Hey Mods, i meant to post this in the "General Machining" section, not the general engineering section, could you move it?
-Taylor

[Caprirs]

Like many things, it is the combination of the components involved.

The machine has to be rigid. At least one of the videos states the part is being run on a Makino. Rarely are these types of demo videos performed on Haas or Fadal style machines.

The tool must be designed for this sort of machining. It has to have the proper reliefs to allow high feed-per-tooth. Notice also how short the endmills are compared to their diameters. Stubby and rigid. None are mounted in collets either. It looks like some of the toolholders are the hydraulic type.

There is no flood coolant being used which can cause the tool to experience thermal shock. This occurs when the cutting edge of the tool gets hot while making a chip and then is hit with the coolant. Many of the carbide insert style endmills and facemills are designed to run dry or with an air blast to blow the chips clear of the cutting area.

It takes serious horsepower in the spindle motor and the axis servos. The spindle cannot dip in speed from the sudden load as the tool engages in the cut. The axes must feed smoothly and precisely even with high tool pressure.

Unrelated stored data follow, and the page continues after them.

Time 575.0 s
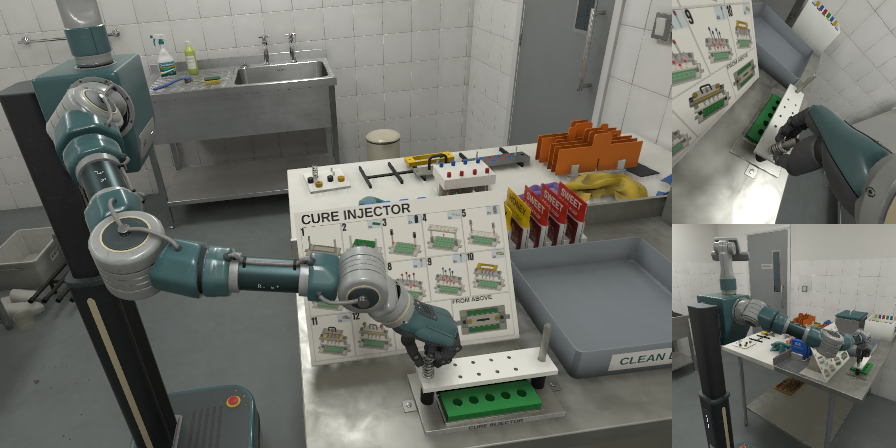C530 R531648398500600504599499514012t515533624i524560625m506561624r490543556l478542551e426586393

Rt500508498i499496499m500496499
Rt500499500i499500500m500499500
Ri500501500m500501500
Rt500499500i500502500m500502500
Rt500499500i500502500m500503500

The final part is what Surfcam is trying to advertise which is the programmed tool path. Typically, when pocketing, the tool will experience spikes in load when it enters a corner. While moving in a straight line, the tool is only engaged along one edge. When it gets to an inside corner, the "front" of the tool gets buried into the workpiece. Surfcam is advertising a programmed toolpath that avoids sharp inside corners allowing the tool to run close to its maximum performance all the time.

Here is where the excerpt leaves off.